Cell-type Selective Stimulation of Neurons Based on Single Neuron Models

Abstract: Selectively stimulating neuron types within the brain can enable new treatment possibilities for neurological disorders and feedback in brain-machine interfaces. Prior computational work has shown that by choosing a sinusoidal signal with appropriate amplitude and frequency, one can obtain one-directional stimulation, i.e., one can stimulate a mammalian inhibitory neuron without stimulating an excitatory neuron. However, bidirectional selectivity is not achievable using just sinusoidal inputs. In this work, which is also computational, we design novel current waveforms to achieve this bidirectional selectivity. To do so, we explicitly exploit the non-linearity of neuronal membrane potential in response to stimulating currents. These current waveforms are able to stimulate either of the two neuron-types without stimulating the other. Further, we are also able to design a waveform which stimulates both neurons. Moreover, we can ensure a relatively high firing rate (~100 Hz) when a neuron-type is targeted for stimulation.

Feedback-based Electrode Rehydration for High Quality, Long Term, Noninvasive Biopotential Measurements and Current Delivery

Abstract: Diagnoses and treatments of neurological disorders rely heavily on non-invasive measurement of bio-potentials, or non-invasive injection of currents into the body, by placing electrodes on the skin. A major impedance in using these techniques for continuous, long-term monitoring is the deterioration of electrode performance over time. Long term operation of electrodes requires that they should continue to have low electrode-skin impedance, even in presence of hair, for extended periods of time. There are currently no electrode systems that satisfy all these requirements. Our work proposes and demonstrates a proof-of-concept, feedback-based electrode impedance monitoring and control system. We use a sponge electrode, housed in a custom-designed casing that is connected to a low-speed peristaltic pump. The pump releases a small amount of saline solution when the electrode-skin impedance crosses a threshold. Our system succeeds in keeping the impedance below a target impedance for at least 20 hours on bench-top experiments.
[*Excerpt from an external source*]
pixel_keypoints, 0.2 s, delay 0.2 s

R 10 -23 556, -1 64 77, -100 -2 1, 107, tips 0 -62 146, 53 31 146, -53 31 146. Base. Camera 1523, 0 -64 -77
On human participant experiments, our results from 90 minutes of continuous measurement show that our saline electrodes outperform conventional clinical wet electrodes in the presence of hair.

Robust Molecular Dynamics Simulations Using Coded FFT Algorithm

Abstract: As error/failure rates in supercomputers are projected to grow, computationally intensive scientific applications that lever-age large-scale parallelization will suffer from the increased error rate. In this work, we apply "coded computing" to protein folding simulations in an error-prone environment. We implemented the fast Fourier Poisson method for solving electrostatic equations at each time step of the simulation, and we utilize coded FFT algorithm to protect the compute-intensive FFT algorithm from soft errors. Through experiments on Amazon AWS, we showed that coded protein folding can be implemented with less than 10% overhead in total simulation time, and also showed that coded computing approach is faster than classical checkpointing method when the error rate is high.